The original sketch of the facehugger from Alien is a great reminder that your MVP does not have to be perfect to fully convey your vision - but if stakeholders confuse it for the final result, they'll laugh/cry/have an anxiety attack.

MVPs need expectations management. I've had so many discussions with stakeholders (whether while freelancing or working in more corporate environments) on why an MVP is the right way to go. Someone unfamiliar with iterative delivery will still view the MVP with reluctance/resistance.

That's where I'll typically break out the 3-week deliverable example: You are working on a project that can be delivered in 3 weeks; but you, being the Agile-wizard you are, realize you can break it into 3 logical areas that will each take 1 week to produce.

You can either work on the whole project in a chaotic flurry of creativity and deliver the results in 3 weeks.
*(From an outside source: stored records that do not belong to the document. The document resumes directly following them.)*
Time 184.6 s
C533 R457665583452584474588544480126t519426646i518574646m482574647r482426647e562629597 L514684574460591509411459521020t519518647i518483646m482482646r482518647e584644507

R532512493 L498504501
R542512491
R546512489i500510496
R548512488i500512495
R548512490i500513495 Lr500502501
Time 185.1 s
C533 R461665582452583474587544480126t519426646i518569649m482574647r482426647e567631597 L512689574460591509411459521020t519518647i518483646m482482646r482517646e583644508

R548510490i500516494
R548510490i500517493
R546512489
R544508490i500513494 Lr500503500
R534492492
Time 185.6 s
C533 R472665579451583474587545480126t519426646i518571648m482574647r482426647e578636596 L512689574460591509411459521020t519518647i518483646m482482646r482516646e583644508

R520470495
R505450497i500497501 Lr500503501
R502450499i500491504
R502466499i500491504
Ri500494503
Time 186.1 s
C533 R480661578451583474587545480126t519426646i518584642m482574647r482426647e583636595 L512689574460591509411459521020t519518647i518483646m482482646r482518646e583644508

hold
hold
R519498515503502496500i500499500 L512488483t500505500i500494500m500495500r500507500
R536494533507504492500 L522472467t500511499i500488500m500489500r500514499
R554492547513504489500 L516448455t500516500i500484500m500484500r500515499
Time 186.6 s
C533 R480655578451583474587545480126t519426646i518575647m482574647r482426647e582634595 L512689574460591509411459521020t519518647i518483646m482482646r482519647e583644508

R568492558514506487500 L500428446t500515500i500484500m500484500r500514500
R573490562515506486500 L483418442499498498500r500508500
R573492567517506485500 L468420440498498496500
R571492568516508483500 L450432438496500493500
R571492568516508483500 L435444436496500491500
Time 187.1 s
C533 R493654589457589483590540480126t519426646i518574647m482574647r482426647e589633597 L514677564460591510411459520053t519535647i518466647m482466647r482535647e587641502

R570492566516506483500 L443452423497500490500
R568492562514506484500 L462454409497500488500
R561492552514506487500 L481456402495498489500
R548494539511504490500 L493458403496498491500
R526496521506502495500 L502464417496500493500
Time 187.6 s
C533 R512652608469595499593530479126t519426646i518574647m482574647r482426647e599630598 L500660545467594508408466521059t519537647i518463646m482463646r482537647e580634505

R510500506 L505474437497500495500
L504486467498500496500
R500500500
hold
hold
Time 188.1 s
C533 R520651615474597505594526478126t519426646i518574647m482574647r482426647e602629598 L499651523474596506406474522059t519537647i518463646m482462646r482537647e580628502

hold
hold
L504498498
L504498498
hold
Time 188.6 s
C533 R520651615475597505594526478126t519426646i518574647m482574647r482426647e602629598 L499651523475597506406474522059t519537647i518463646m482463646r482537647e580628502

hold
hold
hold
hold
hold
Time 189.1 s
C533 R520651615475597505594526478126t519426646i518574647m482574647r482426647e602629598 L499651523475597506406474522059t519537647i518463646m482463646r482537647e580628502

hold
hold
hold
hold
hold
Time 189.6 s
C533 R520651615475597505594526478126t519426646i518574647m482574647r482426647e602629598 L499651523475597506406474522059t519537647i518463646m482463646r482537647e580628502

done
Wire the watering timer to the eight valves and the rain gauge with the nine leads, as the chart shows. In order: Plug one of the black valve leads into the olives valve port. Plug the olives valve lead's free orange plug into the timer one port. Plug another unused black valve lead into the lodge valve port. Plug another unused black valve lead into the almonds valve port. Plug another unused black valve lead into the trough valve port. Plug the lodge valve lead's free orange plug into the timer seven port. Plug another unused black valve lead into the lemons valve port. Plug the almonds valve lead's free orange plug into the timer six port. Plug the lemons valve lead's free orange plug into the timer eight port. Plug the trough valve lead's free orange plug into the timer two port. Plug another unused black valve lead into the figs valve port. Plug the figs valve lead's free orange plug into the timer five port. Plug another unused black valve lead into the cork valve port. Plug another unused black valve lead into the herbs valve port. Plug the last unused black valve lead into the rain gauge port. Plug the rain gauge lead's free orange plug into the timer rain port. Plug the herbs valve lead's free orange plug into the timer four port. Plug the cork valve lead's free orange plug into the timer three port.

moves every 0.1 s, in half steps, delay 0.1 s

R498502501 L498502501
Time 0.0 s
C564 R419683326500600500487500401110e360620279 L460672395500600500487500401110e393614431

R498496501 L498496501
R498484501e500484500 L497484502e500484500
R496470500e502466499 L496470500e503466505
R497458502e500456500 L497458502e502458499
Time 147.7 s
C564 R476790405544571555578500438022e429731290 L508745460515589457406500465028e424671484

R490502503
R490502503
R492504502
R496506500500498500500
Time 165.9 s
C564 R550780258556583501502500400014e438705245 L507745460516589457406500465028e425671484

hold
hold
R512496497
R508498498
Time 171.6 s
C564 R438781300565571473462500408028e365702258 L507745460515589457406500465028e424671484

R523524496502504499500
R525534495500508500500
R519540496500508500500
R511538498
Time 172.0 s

Or you can work on the first chunk in 1 week, release it to solicit feedback while working on chunk 2, then release chunk 2 at week 1, and finally work on chunk 3.

Both situations take 3 weeks, but scenario 2 offers the opportunity to incorporate your learnings from chunk 1 into 2, and chunks 1&2 into 3. It lets you adapt and adjust if you had a bad assumption. It receives feedback sooner. In some cases, it starts earning you money sooner.

Even after this breakdown, your stakeholder will still look at you with reluctant skepticism. That's when you hit them with a confident: "Trust me. It's the Agile way."